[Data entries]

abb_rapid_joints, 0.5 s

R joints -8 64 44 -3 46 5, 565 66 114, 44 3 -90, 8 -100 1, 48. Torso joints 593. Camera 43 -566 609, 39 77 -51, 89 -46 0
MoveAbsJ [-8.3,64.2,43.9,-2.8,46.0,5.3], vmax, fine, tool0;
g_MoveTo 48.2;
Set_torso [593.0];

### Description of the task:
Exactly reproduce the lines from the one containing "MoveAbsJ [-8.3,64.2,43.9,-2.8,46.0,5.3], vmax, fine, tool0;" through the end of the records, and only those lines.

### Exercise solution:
MoveAbsJ [-8.3,64.2,43.9,-2.8,46.0,5.3], vmax, fine, tool0;
g_MoveTo 48.2;
Set_torso [593.0];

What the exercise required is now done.